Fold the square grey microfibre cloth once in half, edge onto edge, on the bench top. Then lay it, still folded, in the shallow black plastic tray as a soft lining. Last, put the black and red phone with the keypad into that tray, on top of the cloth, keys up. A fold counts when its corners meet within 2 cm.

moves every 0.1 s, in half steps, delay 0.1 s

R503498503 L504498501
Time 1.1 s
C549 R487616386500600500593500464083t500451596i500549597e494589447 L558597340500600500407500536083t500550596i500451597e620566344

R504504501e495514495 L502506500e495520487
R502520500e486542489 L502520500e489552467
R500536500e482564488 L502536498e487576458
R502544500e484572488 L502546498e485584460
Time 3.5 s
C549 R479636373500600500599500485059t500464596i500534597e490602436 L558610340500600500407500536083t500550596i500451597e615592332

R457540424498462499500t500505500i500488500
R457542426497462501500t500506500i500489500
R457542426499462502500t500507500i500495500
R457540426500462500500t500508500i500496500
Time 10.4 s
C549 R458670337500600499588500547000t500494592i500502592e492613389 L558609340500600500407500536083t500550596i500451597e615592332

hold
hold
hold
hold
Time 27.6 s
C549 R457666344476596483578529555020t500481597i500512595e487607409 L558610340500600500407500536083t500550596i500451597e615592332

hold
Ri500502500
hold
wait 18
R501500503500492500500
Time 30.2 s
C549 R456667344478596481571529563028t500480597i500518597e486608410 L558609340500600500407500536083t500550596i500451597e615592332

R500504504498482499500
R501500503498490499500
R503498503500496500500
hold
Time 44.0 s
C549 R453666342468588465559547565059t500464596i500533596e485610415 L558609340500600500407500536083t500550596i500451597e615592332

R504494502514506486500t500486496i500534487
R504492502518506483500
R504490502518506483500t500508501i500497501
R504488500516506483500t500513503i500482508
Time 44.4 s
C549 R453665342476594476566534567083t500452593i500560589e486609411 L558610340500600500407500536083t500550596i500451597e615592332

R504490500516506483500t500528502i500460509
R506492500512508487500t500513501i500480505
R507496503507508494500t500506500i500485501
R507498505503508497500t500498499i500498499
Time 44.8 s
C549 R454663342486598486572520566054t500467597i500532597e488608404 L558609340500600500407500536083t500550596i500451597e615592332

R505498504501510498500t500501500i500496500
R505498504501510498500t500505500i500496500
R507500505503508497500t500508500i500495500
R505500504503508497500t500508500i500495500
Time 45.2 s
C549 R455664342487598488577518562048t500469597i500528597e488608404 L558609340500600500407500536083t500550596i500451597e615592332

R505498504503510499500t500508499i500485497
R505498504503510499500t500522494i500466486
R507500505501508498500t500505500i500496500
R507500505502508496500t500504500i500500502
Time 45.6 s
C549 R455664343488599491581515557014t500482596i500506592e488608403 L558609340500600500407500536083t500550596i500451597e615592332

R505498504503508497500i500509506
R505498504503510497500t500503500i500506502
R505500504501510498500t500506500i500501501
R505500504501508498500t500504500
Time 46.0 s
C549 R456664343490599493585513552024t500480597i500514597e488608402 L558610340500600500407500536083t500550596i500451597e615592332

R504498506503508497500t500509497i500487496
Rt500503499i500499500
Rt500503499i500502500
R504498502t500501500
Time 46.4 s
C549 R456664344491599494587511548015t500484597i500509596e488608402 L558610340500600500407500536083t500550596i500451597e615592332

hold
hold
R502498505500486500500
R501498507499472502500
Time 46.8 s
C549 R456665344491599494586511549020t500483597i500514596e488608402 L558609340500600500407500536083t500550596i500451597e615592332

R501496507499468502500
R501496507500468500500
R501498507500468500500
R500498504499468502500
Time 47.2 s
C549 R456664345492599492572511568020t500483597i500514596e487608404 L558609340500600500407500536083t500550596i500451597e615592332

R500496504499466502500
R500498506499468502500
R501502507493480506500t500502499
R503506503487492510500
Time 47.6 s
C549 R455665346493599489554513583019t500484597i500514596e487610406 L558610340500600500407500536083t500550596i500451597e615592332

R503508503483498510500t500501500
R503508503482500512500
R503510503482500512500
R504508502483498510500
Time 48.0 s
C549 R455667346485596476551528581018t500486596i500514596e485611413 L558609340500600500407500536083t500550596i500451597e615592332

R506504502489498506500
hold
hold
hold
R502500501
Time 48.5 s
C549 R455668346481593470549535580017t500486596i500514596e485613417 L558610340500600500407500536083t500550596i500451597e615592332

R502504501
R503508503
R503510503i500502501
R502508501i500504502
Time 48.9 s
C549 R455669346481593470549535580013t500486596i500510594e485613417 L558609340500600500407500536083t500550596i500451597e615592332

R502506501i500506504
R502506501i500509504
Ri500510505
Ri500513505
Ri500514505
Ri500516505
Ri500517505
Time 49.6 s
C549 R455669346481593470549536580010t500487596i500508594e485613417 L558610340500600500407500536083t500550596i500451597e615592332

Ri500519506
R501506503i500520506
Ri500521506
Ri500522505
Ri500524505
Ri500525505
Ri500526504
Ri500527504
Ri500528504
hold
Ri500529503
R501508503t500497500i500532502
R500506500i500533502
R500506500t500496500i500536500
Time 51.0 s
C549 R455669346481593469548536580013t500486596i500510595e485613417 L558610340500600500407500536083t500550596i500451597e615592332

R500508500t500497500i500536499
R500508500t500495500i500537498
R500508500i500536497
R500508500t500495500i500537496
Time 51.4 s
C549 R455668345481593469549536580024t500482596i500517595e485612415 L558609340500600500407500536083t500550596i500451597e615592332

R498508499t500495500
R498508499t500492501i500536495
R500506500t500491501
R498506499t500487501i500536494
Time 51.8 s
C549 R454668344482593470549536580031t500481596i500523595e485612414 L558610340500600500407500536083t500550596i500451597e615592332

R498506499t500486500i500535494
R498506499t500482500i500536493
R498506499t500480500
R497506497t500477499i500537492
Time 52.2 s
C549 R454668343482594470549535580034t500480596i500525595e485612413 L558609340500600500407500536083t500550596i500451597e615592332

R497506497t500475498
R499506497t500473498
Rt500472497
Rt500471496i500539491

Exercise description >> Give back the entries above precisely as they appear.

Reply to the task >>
Fold the square grey microfibre cloth once in half, edge onto edge, on the bench top. Then lay it, still folded, in the shallow black plastic tray as a soft lining. Last, put the black and red phone with the keypad into that tray, on top of the cloth, keys up. A fold counts when its corners meet within 2 cm.

moves every 0.1 s, in half steps, delay 0.1 s

R503498503 L504498501
Time 1.1 s
C549 R487616386500600500593500464083t500451596i500549597e494589447 L558597340500600500407500536083t500550596i500451597e620566344

R504504501e495514495 L502506500e495520487
R502520500e486542489 L502520500e489552467
R500536500e482564488 L502536498e487576458
R502544500e484572488 L502546498e485584460
Time 3.5 s
C549 R479636373500600500599500485059t500464596i500534597e490602436 L558610340500600500407500536083t500550596i500451597e615592332

R457540424498462499500t500505500i500488500
R457542426497462501500t500506500i500489500
R457542426499462502500t500507500i500495500
R457540426500462500500t500508500i500496500
Time 10.4 s
C549 R458670337500600499588500547000t500494592i500502592e492613389 L558609340500600500407500536083t500550596i500451597e615592332

hold
hold
hold
hold
Time 27.6 s
C549 R457666344476596483578529555020t500481597i500512595e487607409 L558610340500600500407500536083t500550596i500451597e615592332

hold
Ri500502500
hold
wait 18
R501500503500492500500
Time 30.2 s
C549 R456667344478596481571529563028t500480597i500518597e486608410 L558609340500600500407500536083t500550596i500451597e615592332

R500504504498482499500
R501500503498490499500
R503498503500496500500
hold
Time 44.0 s
C549 R453666342468588465559547565059t500464596i500533596e485610415 L558609340500600500407500536083t500550596i500451597e615592332

R504494502514506486500t500486496i500534487
R504492502518506483500
R504490502518506483500t500508501i500497501
R504488500516506483500t500513503i500482508
Time 44.4 s
C549 R453665342476594476566534567083t500452593i500560589e486609411 L558610340500600500407500536083t500550596i500451597e615592332

R504490500516506483500t500528502i500460509
R506492500512508487500t500513501i500480505
R507496503507508494500t500506500i500485501
R507498505503508497500t500498499i500498499
Time 44.8 s
C549 R454663342486598486572520566054t500467597i500532597e488608404 L558609340500600500407500536083t500550596i500451597e615592332

R505498504501510498500t500501500i500496500
R505498504501510498500t500505500i500496500
R507500505503508497500t500508500i500495500
R505500504503508497500t500508500i500495500
Time 45.2 s
C549 R455664342487598488577518562048t500469597i500528597e488608404 L558609340500600500407500536083t500550596i500451597e615592332

R505498504503510499500t500508499i500485497
R505498504503510499500t500522494i500466486
R507500505501508498500t500505500i500496500
R507500505502508496500t500504500i500500502
Time 45.6 s
C549 R455664343488599491581515557014t500482596i500506592e488608403 L558609340500600500407500536083t500550596i500451597e615592332

R505498504503508497500i500509506
R505498504503510497500t500503500i500506502
R505500504501510498500t500506500i500501501
R505500504501508498500t500504500
Time 46.0 s
C549 R456664343490599493585513552024t500480597i500514597e488608402 L558610340500600500407500536083t500550596i500451597e615592332

R504498506503508497500t500509497i500487496
Rt500503499i500499500
Rt500503499i500502500
R504498502t500501500
Time 46.4 s
C549 R456664344491599494587511548015t500484597i500509596e488608402 L558610340500600500407500536083t500550596i500451597e615592332

hold
hold
R502498505500486500500
R501498507499472502500
Time 46.8 s
C549 R456665344491599494586511549020t500483597i500514596e488608402 L558609340500600500407500536083t500550596i500451597e615592332

R501496507499468502500
R501496507500468500500
R501498507500468500500
R500498504499468502500
Time 47.2 s
C549 R456664345492599492572511568020t500483597i500514596e487608404 L558609340500600500407500536083t500550596i500451597e615592332

R500496504499466502500
R500498506499468502500
R501502507493480506500t500502499
R503506503487492510500
Time 47.6 s
C549 R455665346493599489554513583019t500484597i500514596e487610406 L558610340500600500407500536083t500550596i500451597e615592332

R503508503483498510500t500501500
R503508503482500512500
R503510503482500512500
R504508502483498510500
Time 48.0 s
C549 R455667346485596476551528581018t500486596i500514596e485611413 L558609340500600500407500536083t500550596i500451597e615592332

R506504502489498506500
hold
hold
hold
R502500501
Time 48.5 s
C549 R455668346481593470549535580017t500486596i500514596e485613417 L558610340500600500407500536083t500550596i500451597e615592332

R502504501
R503508503
R503510503i500502501
R502508501i500504502
Time 48.9 s
C549 R455669346481593470549535580013t500486596i500510594e485613417 L558609340500600500407500536083t500550596i500451597e615592332

R502506501i500506504
R502506501i500509504
Ri500510505
Ri500513505
Ri500514505
Ri500516505
Ri500517505
Time 49.6 s
C549 R455669346481593470549536580010t500487596i500508594e485613417 L558610340500600500407500536083t500550596i500451597e615592332

Ri500519506
R501506503i500520506
Ri500521506
Ri500522505
Ri500524505
Ri500525505
Ri500526504
Ri500527504
Ri500528504
hold
Ri500529503
R501508503t500497500i500532502
R500506500i500533502
R500506500t500496500i500536500
Time 51.0 s
C549 R455669346481593469548536580013t500486596i500510595e485613417 L558610340500600500407500536083t500550596i500451597e615592332

R500508500t500497500i500536499
R500508500t500495500i500537498
R500508500i500536497
R500508500t500495500i500537496
Time 51.4 s
C549 R455668345481593469549536580024t500482596i500517595e485612415 L558609340500600500407500536083t500550596i500451597e615592332

R498508499t500495500
R498508499t500492501i500536495
R500506500t500491501
R498506499t500487501i500536494
Time 51.8 s
C549 R454668344482593470549536580031t500481596i500523595e485612414 L558610340500600500407500536083t500550596i500451597e615592332

R498506499t500486500i500535494
R498506499t500482500i500536493
R498506499t500480500
R497506497t500477499i500537492
Time 52.2 s
C549 R454668343482594470549535580034t500480596i500525595e485612413 L558609340500600500407500536083t500550596i500451597e615592332

R497506497t500475498
R499506497t500473498
Rt500472497
Rt500471496i500539491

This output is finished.